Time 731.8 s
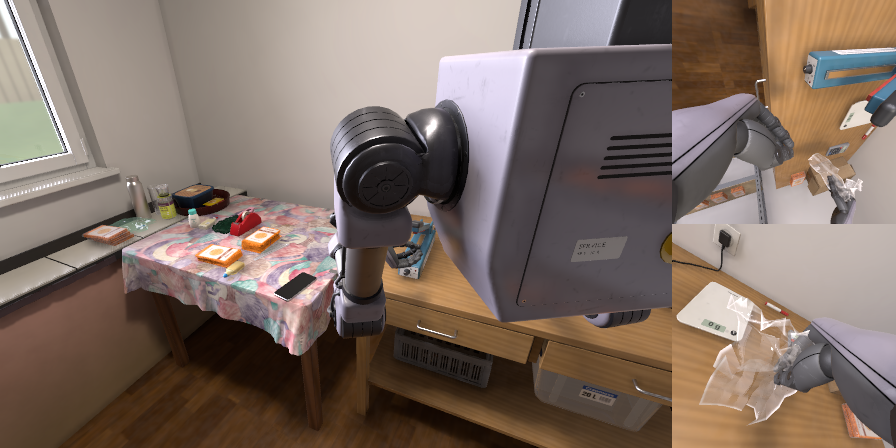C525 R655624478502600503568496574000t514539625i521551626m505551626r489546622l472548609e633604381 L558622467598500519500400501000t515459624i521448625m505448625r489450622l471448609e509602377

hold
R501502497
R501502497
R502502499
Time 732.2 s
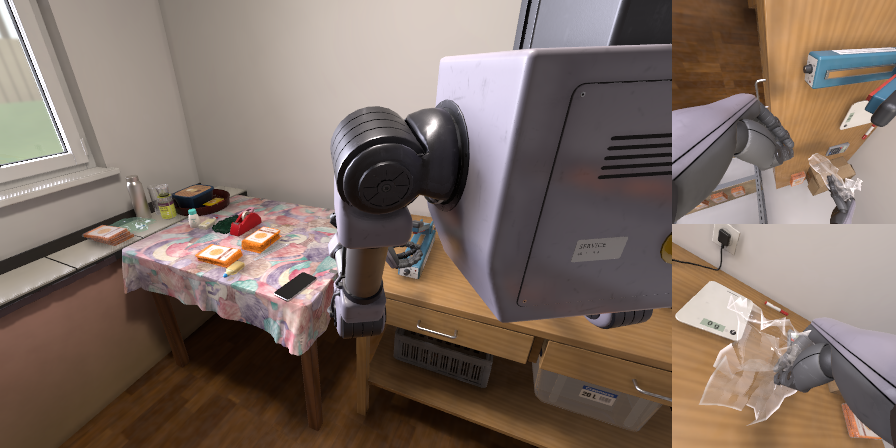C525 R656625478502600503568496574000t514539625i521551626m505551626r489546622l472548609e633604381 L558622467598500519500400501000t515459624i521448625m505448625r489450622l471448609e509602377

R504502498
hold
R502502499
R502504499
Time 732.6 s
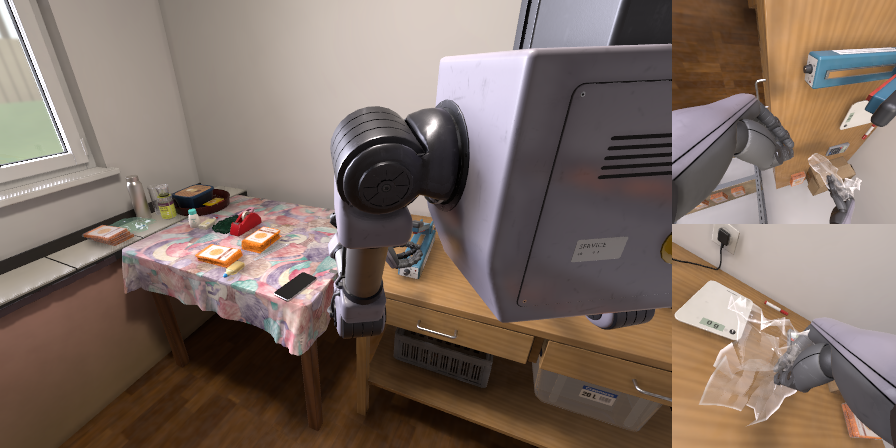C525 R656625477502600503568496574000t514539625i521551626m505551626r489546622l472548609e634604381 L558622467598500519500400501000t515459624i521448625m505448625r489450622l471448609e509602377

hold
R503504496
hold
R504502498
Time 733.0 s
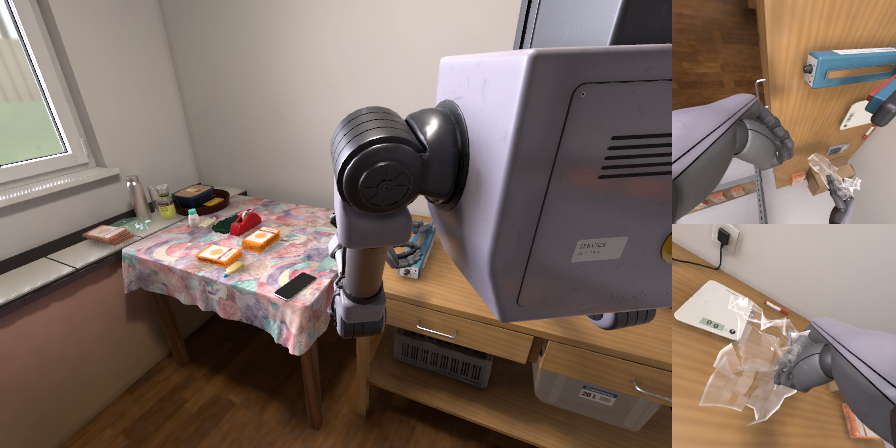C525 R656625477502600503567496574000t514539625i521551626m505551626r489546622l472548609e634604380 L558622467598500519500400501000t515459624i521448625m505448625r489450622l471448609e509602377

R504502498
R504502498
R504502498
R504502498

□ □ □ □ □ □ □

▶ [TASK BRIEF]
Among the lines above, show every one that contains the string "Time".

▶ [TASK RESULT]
Time 731.8 s
Time 732.2 s
Time 732.6 s
Time 733.0 s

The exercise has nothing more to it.